中国の有名なことわざ27選|意味・使い方・文化的背景を解説

スポンサーリンク

五千年の歴史を持つ中国には、四字熟語や故事成語とは別に、庶民の暮らしから生まれた口語の「諺語(ヤンユー)」「俗語(スーユー)」が数多く残っています。
「中国のことわざ」には、農耕文化に根ざした処世術と、家族や隣人との付き合い方、そして率直なユーモアが息づいています。

「一分耕せば、一分の収穫がある」という地道な教えから、「金があれば鬼にも石臼を挽かせられる」という皮肉まで。
今回は、四字熟語や故事成語とは異なる、口語的な諺語・俗語から有名なことわざ27選を、意味・由来・カタカナ読み付きで解説します。

【人生観・運命】先の見えない世を生きる

世の中の不確実さを見つめ、環境を変える勇気や物事の積み重ねを説く言葉が残っています。

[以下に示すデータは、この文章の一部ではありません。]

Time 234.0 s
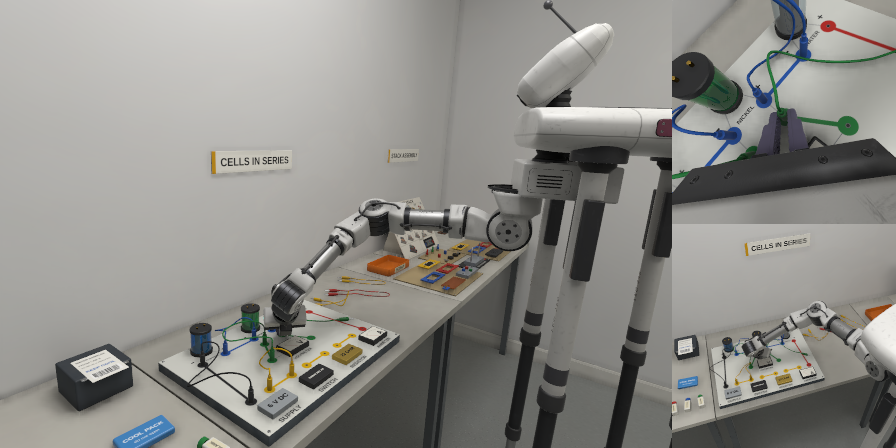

天には予測できない風雲があり、人には朝夕の禍福がある

天有不测风云,人有旦夕祸福
(ティエンヨウ・ブーツォ・フォンユン、レンヨウ・ダンシー・フオフー)

世の中は何が起こるか分からない、という人生の不確実性を説く言葉。今も日常会話や文章で頻繁に使われます。

木は移すと枯れるが、人は場所を変えれば活きる

树挪死,人挪活
(シューヌオスー、レンヌオフオ)

環境や仕事を変える勇気が、人生を好転させるという処世訓。転職や住み替えを後押しする文脈でよく使われます。

人は高い所へ向かい、水は低い所へ流れる

人往高处走,水往低处流
(レンワンガオチューゾウ、シュイワンディーチューリウ)

人には向上心があって当然だという、ごく日常的な言い回し。転職や出世を後押しする際によく使われます。

三尺の氷は、一日の寒さでできたものではない

冰冻三尺,非一日之寒
(ビンドンサンチー、フェイイーリージーハン)

ローマは一日にして成らず
大きな問題や結果は、長い時間の積み重ねによって生じるというたとえ。物事の背景を軽視しないよう戒める際に使われます。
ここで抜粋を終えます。